Screenshot below shows how the output HTML document looks like in a web browser for the archive with a huge amount of files and folders and deep nesting level, when the GroupDocs.Viewer works in licensed mode. Take a note that the GroupDocs.Viewer displays a metadata for the files: a size in bytes and modification date. The modification date can be displayed not for all archive formats, but only for those, which support it.

Generate HTML view for input archive

Also please note that for the archive documents the HTML rendering mode is the highest quality among all the others and also has the best performance.

Render archive files as PDF

PDF format by its nature has pages, so the list of files and folders from the archive is paginated when rendering to PDF format. Number of pages in this output PDF cannot be specified and it depends only on the number of entries (files and folders) within the input archive.

PdfViewOptions class must be used in order to render archive documents as PDF. All standard PDF-related operations like protecting, watermarking, reordering pages, tuning the images quality and size, can be applied to the output PDF document and are described in the article “Render to PDF” and its sub-articles.

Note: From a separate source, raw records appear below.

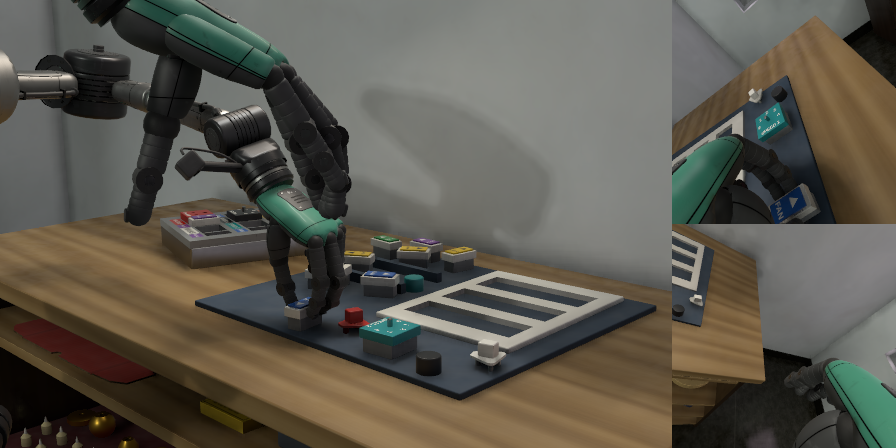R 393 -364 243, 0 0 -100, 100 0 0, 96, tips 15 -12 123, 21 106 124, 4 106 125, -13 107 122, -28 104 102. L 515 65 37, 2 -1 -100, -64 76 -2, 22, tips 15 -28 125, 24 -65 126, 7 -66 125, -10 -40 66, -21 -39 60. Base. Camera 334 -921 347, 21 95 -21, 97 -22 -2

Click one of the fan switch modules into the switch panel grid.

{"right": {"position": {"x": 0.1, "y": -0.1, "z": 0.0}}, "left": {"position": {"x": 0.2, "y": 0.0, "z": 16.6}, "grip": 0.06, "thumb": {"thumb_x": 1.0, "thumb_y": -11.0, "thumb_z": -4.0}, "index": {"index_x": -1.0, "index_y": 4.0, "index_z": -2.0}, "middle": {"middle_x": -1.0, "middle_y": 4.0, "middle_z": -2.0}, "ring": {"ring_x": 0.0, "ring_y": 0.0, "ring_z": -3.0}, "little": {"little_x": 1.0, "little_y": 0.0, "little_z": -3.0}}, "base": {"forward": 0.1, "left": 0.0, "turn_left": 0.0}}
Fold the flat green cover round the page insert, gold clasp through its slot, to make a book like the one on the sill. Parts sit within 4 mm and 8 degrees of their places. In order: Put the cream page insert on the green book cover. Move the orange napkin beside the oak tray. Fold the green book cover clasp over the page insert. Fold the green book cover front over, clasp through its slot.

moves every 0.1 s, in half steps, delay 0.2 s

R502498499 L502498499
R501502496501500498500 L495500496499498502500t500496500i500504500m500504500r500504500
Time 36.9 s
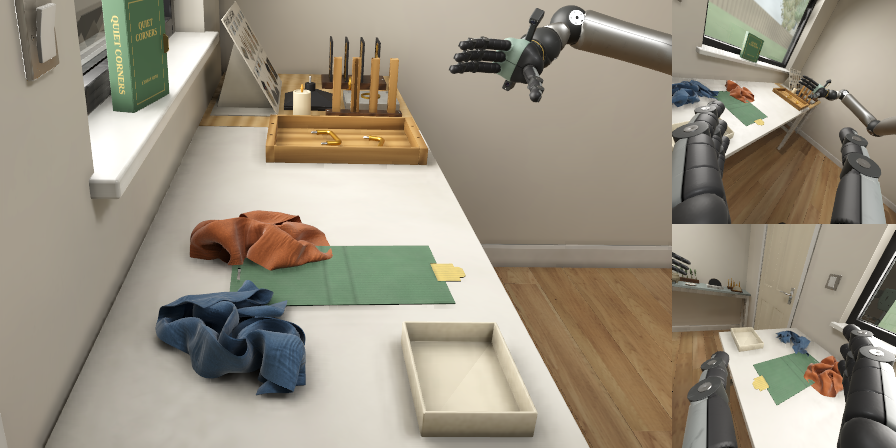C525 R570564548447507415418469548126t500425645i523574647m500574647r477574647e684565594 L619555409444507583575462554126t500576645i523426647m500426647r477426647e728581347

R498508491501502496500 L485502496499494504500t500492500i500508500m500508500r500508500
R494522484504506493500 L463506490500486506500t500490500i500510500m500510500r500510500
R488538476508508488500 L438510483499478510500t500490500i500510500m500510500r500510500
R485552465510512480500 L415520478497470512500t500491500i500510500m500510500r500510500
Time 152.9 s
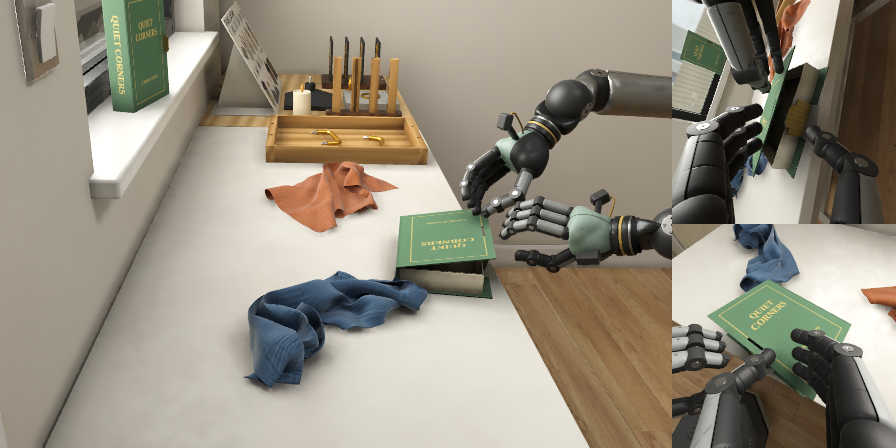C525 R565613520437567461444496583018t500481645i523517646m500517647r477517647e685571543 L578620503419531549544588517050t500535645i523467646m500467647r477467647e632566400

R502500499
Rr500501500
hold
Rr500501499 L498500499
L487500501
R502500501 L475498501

Code example below shows how to display the list of content of a specified archive file in PDF format.

using GroupDocs.Viewer;
using GroupDocs.Viewer.Options;
// ...

PdfViewOptions pdfOptions = new PdfViewOptions("Output.pdf");

using (Viewer viewer = new Viewer("Archive.zip"))
{
    viewer.View(pdfOptions);
}
Imports GroupDocs.Viewer
Imports GroupDocs.Viewer.Options
' ...

Dim pdfOptions As PdfViewOptions = New PdfViewOptions("Output.pdf")
Using viewer As New Viewer("Archive.zip")
    viewer.View(pdfOptions)
End Using

Screenshot below shows how the output PDF looks like in a PDF Reader for the archive with a huge amount of files and folders and deep nesting level, when the GroupDocs.Viewer works in licensed mode. Take note how a list of entries is splitted on several pages.

Generate paginated PDF view for input archive

Render archive files as PNG and JPEG images

PngViewOptions and JpgViewOptions are responsible for saving archives to the PNG and JPEG raster image formats respectively. Like for the PDF, if the list of archive content cannot fit into the area of one image, it will be paginated and spread across multiple images.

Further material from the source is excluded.